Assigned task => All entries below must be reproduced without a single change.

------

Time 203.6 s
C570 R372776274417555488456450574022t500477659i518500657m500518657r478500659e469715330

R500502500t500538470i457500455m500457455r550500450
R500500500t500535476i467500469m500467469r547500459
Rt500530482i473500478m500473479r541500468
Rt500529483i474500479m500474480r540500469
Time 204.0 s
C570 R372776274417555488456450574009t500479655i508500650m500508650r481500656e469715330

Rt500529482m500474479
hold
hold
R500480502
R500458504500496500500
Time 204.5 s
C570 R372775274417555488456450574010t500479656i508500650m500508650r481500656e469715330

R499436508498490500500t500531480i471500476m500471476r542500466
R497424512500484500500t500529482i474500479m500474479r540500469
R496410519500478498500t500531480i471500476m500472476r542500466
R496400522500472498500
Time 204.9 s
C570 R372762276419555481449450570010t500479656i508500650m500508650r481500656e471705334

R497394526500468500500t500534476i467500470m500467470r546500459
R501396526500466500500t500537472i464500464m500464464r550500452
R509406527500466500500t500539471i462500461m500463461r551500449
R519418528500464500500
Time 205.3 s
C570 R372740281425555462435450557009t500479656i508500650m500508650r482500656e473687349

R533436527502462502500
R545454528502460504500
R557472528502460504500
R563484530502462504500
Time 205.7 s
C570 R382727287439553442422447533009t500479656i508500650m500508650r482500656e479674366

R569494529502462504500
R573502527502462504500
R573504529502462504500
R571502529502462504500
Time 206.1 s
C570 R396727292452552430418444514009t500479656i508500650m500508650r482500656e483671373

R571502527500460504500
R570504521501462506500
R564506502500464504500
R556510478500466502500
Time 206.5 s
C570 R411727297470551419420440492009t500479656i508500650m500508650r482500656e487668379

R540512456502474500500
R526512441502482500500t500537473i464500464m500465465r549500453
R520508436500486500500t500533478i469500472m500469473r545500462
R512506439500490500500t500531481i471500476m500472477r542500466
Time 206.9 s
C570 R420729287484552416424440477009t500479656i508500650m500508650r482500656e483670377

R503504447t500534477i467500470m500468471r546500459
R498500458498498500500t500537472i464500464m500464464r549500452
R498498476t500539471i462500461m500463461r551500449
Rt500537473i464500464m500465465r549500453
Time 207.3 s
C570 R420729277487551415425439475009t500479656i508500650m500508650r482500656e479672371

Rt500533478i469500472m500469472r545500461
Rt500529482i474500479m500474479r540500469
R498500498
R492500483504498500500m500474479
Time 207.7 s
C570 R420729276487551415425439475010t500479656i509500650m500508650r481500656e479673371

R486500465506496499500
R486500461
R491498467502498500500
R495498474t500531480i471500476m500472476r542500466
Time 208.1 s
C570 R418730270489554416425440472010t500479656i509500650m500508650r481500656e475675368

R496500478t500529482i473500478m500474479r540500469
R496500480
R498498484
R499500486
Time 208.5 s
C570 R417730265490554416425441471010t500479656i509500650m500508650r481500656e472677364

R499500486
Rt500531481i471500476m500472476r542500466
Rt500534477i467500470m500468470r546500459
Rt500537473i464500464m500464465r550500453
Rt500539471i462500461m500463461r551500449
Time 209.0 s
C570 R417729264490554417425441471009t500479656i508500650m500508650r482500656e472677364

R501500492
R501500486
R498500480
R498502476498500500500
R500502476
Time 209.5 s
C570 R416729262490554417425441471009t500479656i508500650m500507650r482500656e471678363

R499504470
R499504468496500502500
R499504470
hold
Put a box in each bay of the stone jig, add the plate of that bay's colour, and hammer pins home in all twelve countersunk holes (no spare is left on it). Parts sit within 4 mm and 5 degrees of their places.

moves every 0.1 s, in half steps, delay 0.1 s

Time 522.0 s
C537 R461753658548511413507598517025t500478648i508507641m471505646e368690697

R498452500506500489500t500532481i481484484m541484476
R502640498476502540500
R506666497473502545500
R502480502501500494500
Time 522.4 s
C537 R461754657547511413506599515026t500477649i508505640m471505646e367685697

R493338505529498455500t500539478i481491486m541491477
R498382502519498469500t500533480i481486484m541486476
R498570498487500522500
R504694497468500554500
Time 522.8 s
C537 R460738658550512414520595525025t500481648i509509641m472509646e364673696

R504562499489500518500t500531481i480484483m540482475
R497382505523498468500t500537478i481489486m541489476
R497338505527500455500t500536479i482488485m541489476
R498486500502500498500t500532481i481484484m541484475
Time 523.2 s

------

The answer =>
Time 203.6 s
C570 R372776274417555488456450574022t500477659i518500657m500518657r478500659e469715330

R500502500t500538470i457500455m500457455r550500450
R500500500t500535476i467500469m500467469r547500459
Rt500530482i473500478m500473479r541500468
Rt500529483i474500479m500474480r540500469
Time 204.0 s
C570 R372776274417555488456450574009t500479655i508500650m500508650r481500656e469715330

Rt500529482m500474479
hold
hold
R500480502
R500458504500496500500
Time 204.5 s
C570 R372775274417555488456450574010t500479656i508500650m500508650r481500656e469715330

R499436508498490500500t500531480i471500476m500471476r542500466
R497424512500484500500t500529482i474500479m500474479r540500469
R496410519500478498500t500531480i471500476m500472476r542500466
R496400522500472498500
Time 204.9 s
C570 R372762276419555481449450570010t500479656i508500650m500508650r481500656e471705334

R497394526500468500500t500534476i467500470m500467470r546500459
R501396526500466500500t500537472i464500464m500464464r550500452
R509406527500466500500t500539471i462500461m500463461r551500449
R519418528500464500500
Time 205.3 s
C570 R372740281425555462435450557009t500479656i508500650m500508650r482500656e473687349

R533436527502462502500
R545454528502460504500
R557472528502460504500
R563484530502462504500
Time 205.7 s
C570 R382727287439553442422447533009t500479656i508500650m500508650r482500656e479674366

R569494529502462504500
R573502527502462504500
R573504529502462504500
R571502529502462504500
Time 206.1 s
C570 R396727292452552430418444514009t500479656i508500650m500508650r482500656e483671373

R571502527500460504500
R570504521501462506500
R564506502500464504500
R556510478500466502500
Time 206.5 s
C570 R411727297470551419420440492009t500479656i508500650m500508650r482500656e487668379

R540512456502474500500
R526512441502482500500t500537473i464500464m500465465r549500453
R520508436500486500500t500533478i469500472m500469473r545500462
R512506439500490500500t500531481i471500476m500472477r542500466
Time 206.9 s
C570 R420729287484552416424440477009t500479656i508500650m500508650r482500656e483670377

R503504447t500534477i467500470m500468471r546500459
R498500458498498500500t500537472i464500464m500464464r549500452
R498498476t500539471i462500461m500463461r551500449
Rt500537473i464500464m500465465r549500453
Time 207.3 s
C570 R420729277487551415425439475009t500479656i508500650m500508650r482500656e479672371

Rt500533478i469500472m500469472r545500461
Rt500529482i474500479m500474479r540500469
R498500498
R492500483504498500500m500474479
Time 207.7 s
C570 R420729276487551415425439475010t500479656i509500650m500508650r481500656e479673371

R486500465506496499500
R486500461
R491498467502498500500
R495498474t500531480i471500476m500472476r542500466
Time 208.1 s
C570 R418730270489554416425440472010t500479656i509500650m500508650r481500656e475675368

R496500478t500529482i473500478m500474479r540500469
R496500480
R498498484
R499500486
Time 208.5 s
C570 R417730265490554416425441471010t500479656i509500650m500508650r481500656e472677364

R499500486
Rt500531481i471500476m500472476r542500466
Rt500534477i467500470m500468470r546500459
Rt500537473i464500464m500464465r550500453
Rt500539471i462500461m500463461r551500449
Time 209.0 s
C570 R417729264490554417425441471009t500479656i508500650m500508650r482500656e472677364

R501500492
R501500486
R498500480
R498502476498500500500
R500502476
Time 209.5 s
C570 R416729262490554417425441471009t500479656i508500650m500507650r482500656e471678363

R499504470
R499504468496500502500
R499504470
hold
Put a box in each bay of the stone jig, add the plate of that bay's colour, and hammer pins home in all twelve countersunk holes (no spare is left on it). Parts sit within 4 mm and 5 degrees of their places.

moves every 0.1 s, in half steps, delay 0.1 s

Time 522.0 s
C537 R461753658548511413507598517025t500478648i508507641m471505646e368690697

R498452500506500489500t500532481i481484484m541484476
R502640498476502540500
R506666497473502545500
R502480502501500494500
Time 522.4 s
C537 R461754657547511413506599515026t500477649i508505640m471505646e367685697

R493338505529498455500t500539478i481491486m541491477
R498382502519498469500t500533480i481486484m541486476
R498570498487500522500
R504694497468500554500
Time 522.8 s
C537 R460738658550512414520595525025t500481648i509509641m472509646e364673696

R504562499489500518500t500531481i480484483m540482475
R497382505523498468500t500537478i481489486m541489476
R497338505527500455500t500536479i482488485m541489476
R498486500502500498500t500532481i481484484m541484475
Time 523.2 s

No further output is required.